When I got there I was told that I was having a manic episode. I was shocked. A kind nurse, who I recognized from my many past visits sat down with me and gave me what she called a Big Book. She told me that I’ll never be alone because alcoholics, like me have support through Alcoholics Anonymous, if they so choose to use it. Depression and mania respectively, wreaked havoc on me, as well as those I cared about. That, after my mind stopped racing and boosting my confidence, was hard to face.

It took me a long time, but I was finally correctly diagnosed in November, with Bipolar disorder, type 1. I’ve been in treatment ever since. I am in treatment now, the where doesn’t matter,  but they why does. I’m bursting to get out but still falling apart at the seams. Mania and depression are vastly different, and the “me” that I am in both moods is remarkably opposite. It’s hard to be socially anxious when I can remember other times that I was maybe not socially anxious enough. It’s out of my control. I control my medication compliance, therapy work, and sobriety.
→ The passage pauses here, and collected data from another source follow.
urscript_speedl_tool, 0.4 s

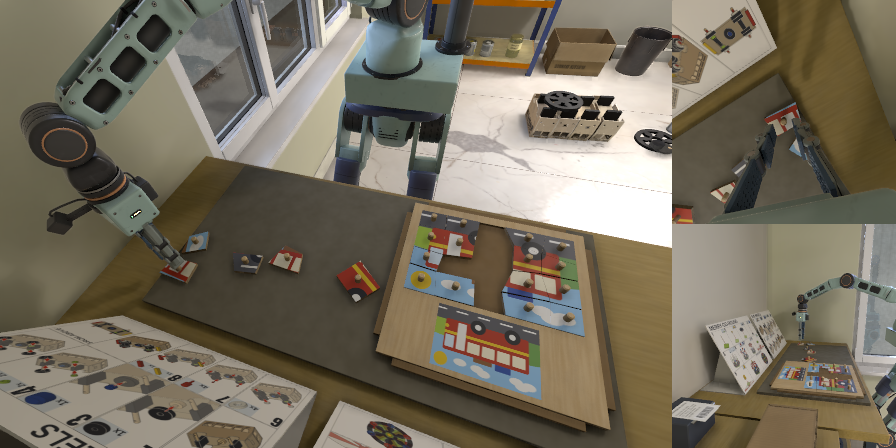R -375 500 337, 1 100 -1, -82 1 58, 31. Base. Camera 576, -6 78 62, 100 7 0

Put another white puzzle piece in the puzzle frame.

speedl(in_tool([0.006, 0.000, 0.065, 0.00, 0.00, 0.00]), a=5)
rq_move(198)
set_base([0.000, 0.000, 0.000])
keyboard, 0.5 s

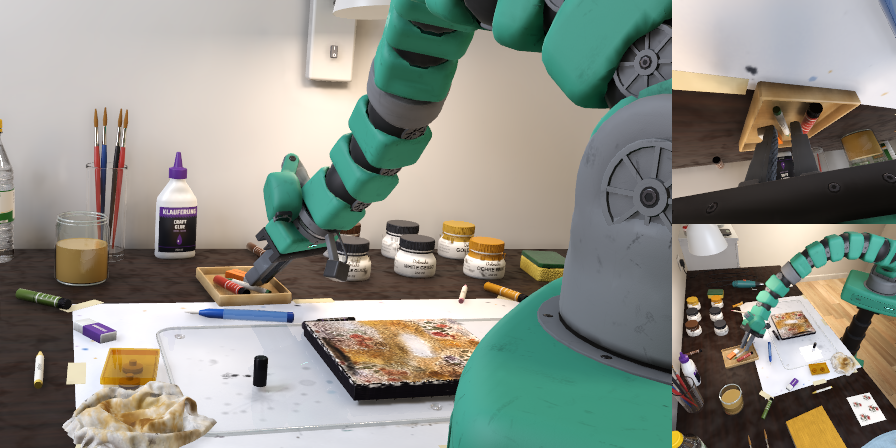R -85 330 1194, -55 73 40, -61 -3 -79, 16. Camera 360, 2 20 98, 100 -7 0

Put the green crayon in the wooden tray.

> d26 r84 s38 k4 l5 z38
The name of this blog is “I am Alice today.” I’ve learned that my many sides, moods, ideas, and tendencies all make up the person that I am. I’m not just a young adult without parents, or a person struggling with Bipolar disorder, an alcoholic or a writer. I am Alice, and when my cell phone alarm goes off every morning, I inevitably snooze it, but I titled the alarm “I am Alice today.” I want to be reminded from the first minute of the day, that I’m a person and not a label.
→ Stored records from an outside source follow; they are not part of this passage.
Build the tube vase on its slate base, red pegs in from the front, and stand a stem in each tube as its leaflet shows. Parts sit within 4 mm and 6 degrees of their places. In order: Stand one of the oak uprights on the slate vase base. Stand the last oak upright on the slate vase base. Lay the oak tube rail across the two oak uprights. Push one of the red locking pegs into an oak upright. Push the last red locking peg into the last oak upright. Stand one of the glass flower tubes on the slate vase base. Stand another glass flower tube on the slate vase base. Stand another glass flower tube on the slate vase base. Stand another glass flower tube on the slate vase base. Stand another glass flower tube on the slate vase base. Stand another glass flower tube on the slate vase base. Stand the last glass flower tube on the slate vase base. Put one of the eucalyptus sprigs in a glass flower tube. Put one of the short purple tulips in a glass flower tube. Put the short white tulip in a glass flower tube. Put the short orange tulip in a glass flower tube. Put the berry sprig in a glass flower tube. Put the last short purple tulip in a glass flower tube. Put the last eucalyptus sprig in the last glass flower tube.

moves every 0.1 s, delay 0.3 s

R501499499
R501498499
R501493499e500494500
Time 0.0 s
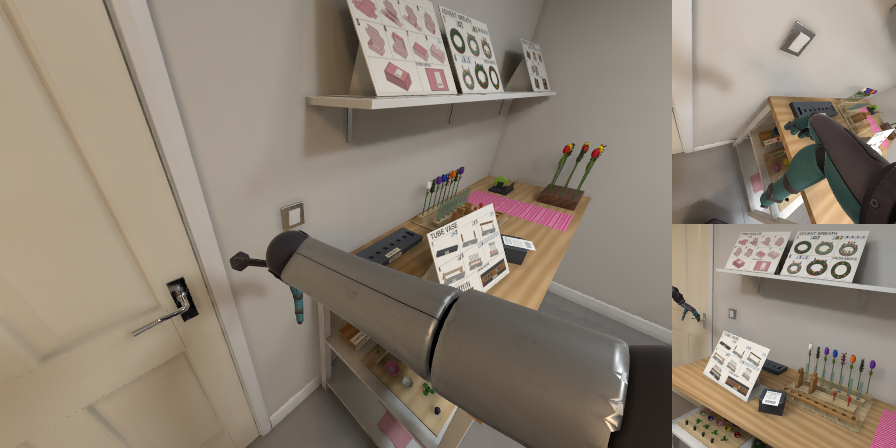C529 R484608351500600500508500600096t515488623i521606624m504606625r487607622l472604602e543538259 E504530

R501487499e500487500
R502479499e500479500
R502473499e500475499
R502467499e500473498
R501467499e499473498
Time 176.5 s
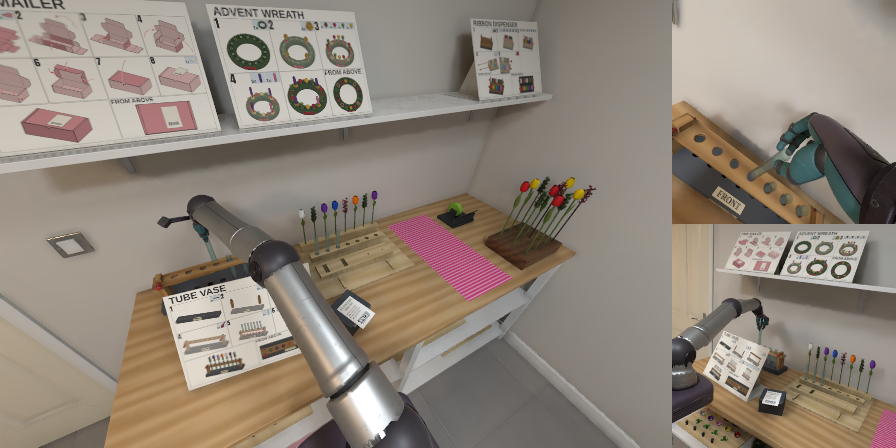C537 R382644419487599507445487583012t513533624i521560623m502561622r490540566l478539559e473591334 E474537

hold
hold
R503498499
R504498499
This blog is going to consist of my general reflections, memories, funny, happy, and sad, ideas and musings. I am not an authority on anything and don’t purport to be. I know I’m privileged, and I know I have opportunities, especially in terms of mental health treatment, that many don’t. Yet, all I can speak to are my experiences. Situations are different but emotions at least in my experience are universal. I will not use this as a platform to spread my political views, there is so much of that already out there. Feel free to reach out to me, I want to hear your voices and learn what makes you yourself too.

Thanks everyone – welcome to my space.